The List: Ranking raccoons from worst to best
I have a raccoon problem at my house. They have recently made themselves at home in a nice, dry section of the overhanging portion of our porch roof. From time to time, particularly when I’m grilling and the smoke drifts upward, a raccoon will come down out of his/her comfy home and say hello. And by saying “hello” I mean it scrambles down a post, sometimes peeing on itself, while my dog barks and I run after it with the largest nearby object I can find.
While this scenario seems like it might permanently scar a raccoon, the little critter finds its way right back to the same spot the next day, venturing out mostly at night to root through the trash and tell all of its raccoon friends about this great new spot on my porch. Sometimes I hear it crawling on the roof at night.
Despite all this, my wife thinks it’s kind of cute when the raccoon pokes its head out from the rafters to watch us grill chicken breasts.
This week I called in the professionals to help take care of my raccoon problem (this job doesn’t allow copious free time for me to take on the role of rogue raccoon hunter, nor would that probably end well). So it seemed like a good week to rank raccoons from worst to best. And even if it’s not a good idea, my one co-worker is out of the office this week, so...
The stupid raccoon(s) in my porch rafters
Roni the Raccoon
No way did you know or remember that this was the mascot of the 1980 Winter Olympics.
Maynard from "Paw Patrol"
"Paw Patrol" is just one step above "Caillou."
Meeko from "Pocahontas"
This raccoon from the animated Disney movie is supposed to provide comic relief, but not even kids latched on to this character.
The titular character in this Beatles song has a gun, which I would prefer not to introduce into most scenarios.
While I would like to avoid any juvenile raccoons at my house, I can see how raising a baby raccoon as a boy in rural Wisconsin would be a trip, which is the setting for this 1963 Sterling North children's book, and which Disney later made into a movie.
I always looked forward to getting this magazine in the mail as a kid.

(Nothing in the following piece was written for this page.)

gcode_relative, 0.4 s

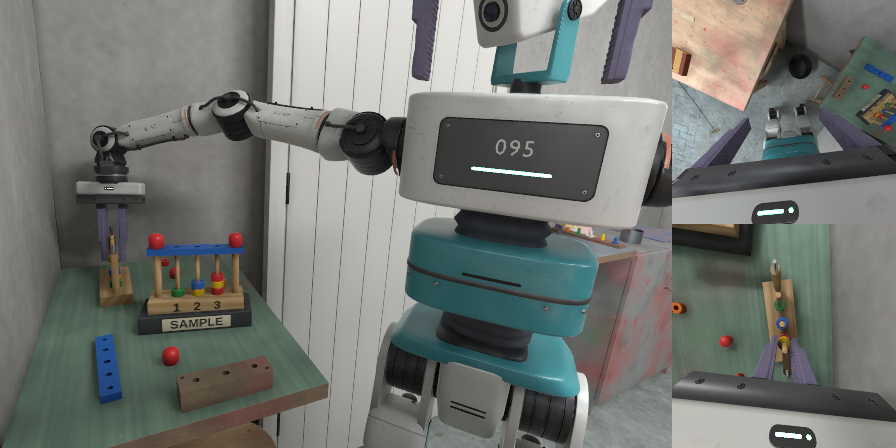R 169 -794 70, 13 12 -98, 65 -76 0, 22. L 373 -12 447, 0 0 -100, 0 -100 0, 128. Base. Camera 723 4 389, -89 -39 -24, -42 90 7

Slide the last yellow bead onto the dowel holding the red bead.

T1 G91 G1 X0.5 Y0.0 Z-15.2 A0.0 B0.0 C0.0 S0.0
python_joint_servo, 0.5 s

True, this Guardians of the Galaxy character also has guns, but he's way funnier than Rocky.
The stars of "Coons! Night of the Bandits of the Night" and "Killer Raccoons! 2! Dark Christmas in the Dark!"
As I've learned from my recent run-ins with raccoons, they can be more sinister than they initially appear, so local filmmaker/comedian Travis Irvine has the right idea. Alive editor Andy Downing got up close and personal with the deceased, furry stars of Irvine's two "Killer Raccoons" movies back in 2017:
"Wrapped in plastic shopping bags, the critters initially resembled a row of frozen turkeys, a placid visual that quickly dissipated as Irvine unsealed the bags, revealing a team of mangy, matted raccoons, each curled in the fetal position, mouth at a grimace. Most had a paw raised to the eyes, as if shielding themselves from bright sun. “This is what they look like when they know they’re going to die,” he said.
Maybe it's morbid, but that description brings me a lot of comfort this week.